The initial foray into perioperative exploratory data analysis has now concluded. The descriptive part of my analytical endeavor has revealed that a major orthopedic hospital was conducting a sizable operation, where hundreds of orthopedic surgeons were conducting thousands of surgeries and using hundreds of thousands of products—all within a very short span of time. Narrowing the scope on one particular high-rate, single-surgeon/single-procedure intervention (total knee replacement), I discovered some sobering statistics worthy of further diagnostic scrutiny:
- Why is it that roughly 30-35% of the requested products are being returned unused at a considerable cost?
- Why is a non-negligible number of unrequested products being returned?
- Why are some of the products consistently being returned unused?
- Why do some surgeons use more than 75% more products than their peers?
- Why is there so much product variability for identical procedures?
The nature of the above questions has in turn undoubtedly led me to ponder some rhetorical what-if questions myself:
- Can mid-procedure impromptu product requests be predicted?
- It is useful to track the evolution of preference cards?
- Does it make sense to have unified/standardized preference cards?
- Would the product storage footprint be reduced by a significant percentage?
- Could there be better synergy between the clinical and supply chain sides of healthcare, so that they are clinically driven, yet cost-aware?
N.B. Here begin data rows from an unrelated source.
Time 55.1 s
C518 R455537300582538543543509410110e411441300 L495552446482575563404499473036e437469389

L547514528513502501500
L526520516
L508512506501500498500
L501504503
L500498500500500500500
In the process of finding some answers to the above questions, my hope is to come across interesting analytical possibilities that will lead to potential business insight that has the healthcare profession’s backing. Or if not, at least it might arouse their curiosity to think of yet-unconsidered what-if possibilities. After all, exploratory data analysis is meant to be just that: the opportunity to explore with the hope of discovery! And it’s the hope that this discovery will make all of us start thinking out of the box. Discoveries will lead us to actionable business insights to improve perioperative business processes, by predicting what will happen and prescribing how to promote or prevent certain eventualities.
In leveraging descriptive and diagnostic analytics in the current leg of my Exploratory Data Analysis journey, I have come out of this analytical endeavor acutely aware on one hand and better informed on the other, of the many challenges of the perioperative scene.
By using state-of-the-art technology, whether it is advanced visualizations to better assess perioperative business processes, or machine learning technology to learn and make sense of the data and propose actionable business insight, I feel confident that I have set the stage to extend further the next leg of my analytical journey into the predictive and prescriptive zones.
I hope that you, the reader, will still accompany me, as you already have, through other series of blogs that I intend to write.